Hitachi

Hitachi Advanced Database Setup and Operation Guide


11.4.9 Merging chunks (to reduce the number of chunks)

If the number of chunks increases due to repeated background import, performance might decline during retrieval processing using B-tree indexes and text indexes. When indexes are split into chunks, the total amount of index data increases and the number of I/O operations increases proportionately to the number of chunks.

Therefore, as the number of chunks increases, consider using the adbmergechunk command to reduce the number of chunks by merging them.

Organization of this subsection

(1) Notes on chunk statuses

You can merge the following chunks. (You can merge multiple chunks of the same status.)

For a regular multi-chunk table:
  • You can merge multiple chunks that are in normal status into a single chunk that is in normal status.

  • You can merge multiple chunks that are in wait status into a single chunk that is in wait status.

For an archivable multi-chunk table:
  • You can merge multiple chunks that are in normal status and not in archived state into a single chunk that is in normal status and not in archived state.

  • You can merge multiple archived chunks that are in normal status into a single archived chunk that is in normal status.

  • You can merge multiple chunks that are in wait status and not in archived state into a single chunk that is in wait status and not in archived state.

  • You can merge multiple archived chunks that are in wait status into a single archived chunk that is in wait status.

Important
  • You cannot merge a chunk that is in normal status with a chunk that is in wait status.

  • You cannot merge an unarchived chunk with an archived chunk.

(2) Notes on merging chunks in a column store table

If all of the following conditions are met, reorganize the merge-source chunks before merging them:

If you merge chunks and then reorganize the merge-target chunk, the following problems will arise:

You can check whether update SQL statements have been executed for the merge-source chunks from information about the need for reorganization that can be obtained by running the adbdbstatus command.
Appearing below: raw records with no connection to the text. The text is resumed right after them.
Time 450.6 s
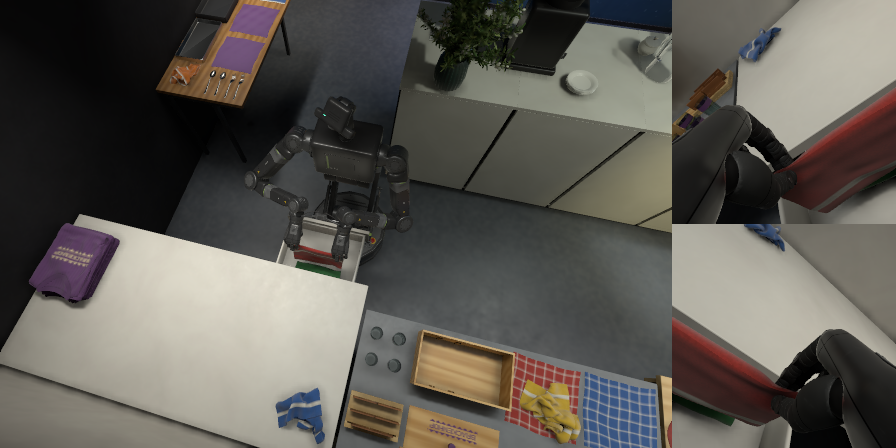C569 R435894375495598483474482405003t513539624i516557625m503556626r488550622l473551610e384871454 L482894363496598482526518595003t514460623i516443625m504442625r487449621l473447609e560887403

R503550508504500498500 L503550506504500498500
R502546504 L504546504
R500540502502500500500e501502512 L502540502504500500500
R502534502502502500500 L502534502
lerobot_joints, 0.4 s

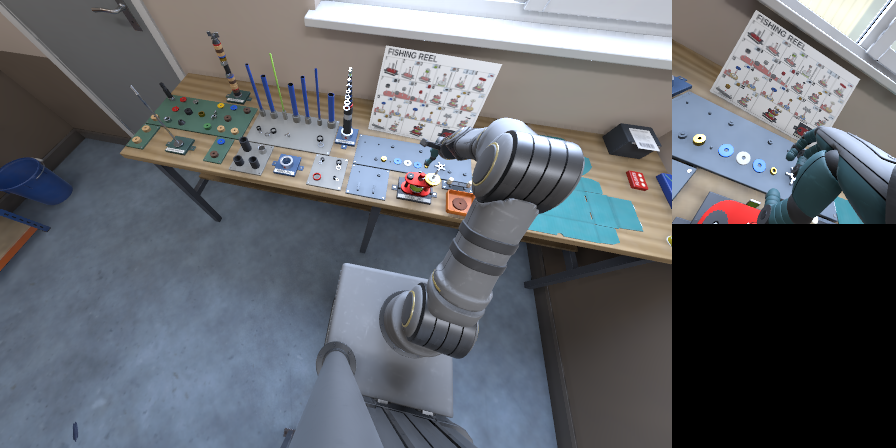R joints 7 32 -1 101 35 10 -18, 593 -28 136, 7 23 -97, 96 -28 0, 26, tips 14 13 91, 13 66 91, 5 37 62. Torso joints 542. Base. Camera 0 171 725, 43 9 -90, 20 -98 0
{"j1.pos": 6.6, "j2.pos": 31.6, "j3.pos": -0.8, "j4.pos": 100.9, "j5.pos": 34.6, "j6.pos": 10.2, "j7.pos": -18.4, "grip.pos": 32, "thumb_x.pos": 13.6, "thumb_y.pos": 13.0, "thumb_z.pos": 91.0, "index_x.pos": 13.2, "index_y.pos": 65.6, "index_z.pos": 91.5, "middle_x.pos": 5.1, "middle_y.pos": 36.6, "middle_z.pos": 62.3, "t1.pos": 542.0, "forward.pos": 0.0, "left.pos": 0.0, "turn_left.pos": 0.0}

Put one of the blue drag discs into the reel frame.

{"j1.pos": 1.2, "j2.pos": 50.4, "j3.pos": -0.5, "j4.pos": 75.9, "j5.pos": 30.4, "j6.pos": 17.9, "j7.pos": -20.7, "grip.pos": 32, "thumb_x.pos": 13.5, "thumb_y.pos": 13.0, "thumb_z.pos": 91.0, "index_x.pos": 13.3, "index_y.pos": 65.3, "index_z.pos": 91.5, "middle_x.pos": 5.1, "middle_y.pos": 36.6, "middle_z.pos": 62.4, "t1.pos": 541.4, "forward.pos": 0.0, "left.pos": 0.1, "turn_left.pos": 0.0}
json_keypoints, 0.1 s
In the obtained information, if the value of either of the following items is 1 or larger, update SQL statements have been executed for the target chunks:

For details about the adbdbstatus command, see adbdbstatus (Analyze the Database Status) in the manual HADB Command Reference.

(3) Using the adbmergechunk command to merge chunks

The example below uses the adbmergechunk command to merge chunks.

For details about the adbmergechunk command, see adbmergechunk (Merge Chunks) in the manual HADB Command Reference.

■ Chunk merging execution example

The HADB user (ADBUSER01) merges two chunks (with chunk IDs 1 and 2) in the shop table (SHOPSLIST).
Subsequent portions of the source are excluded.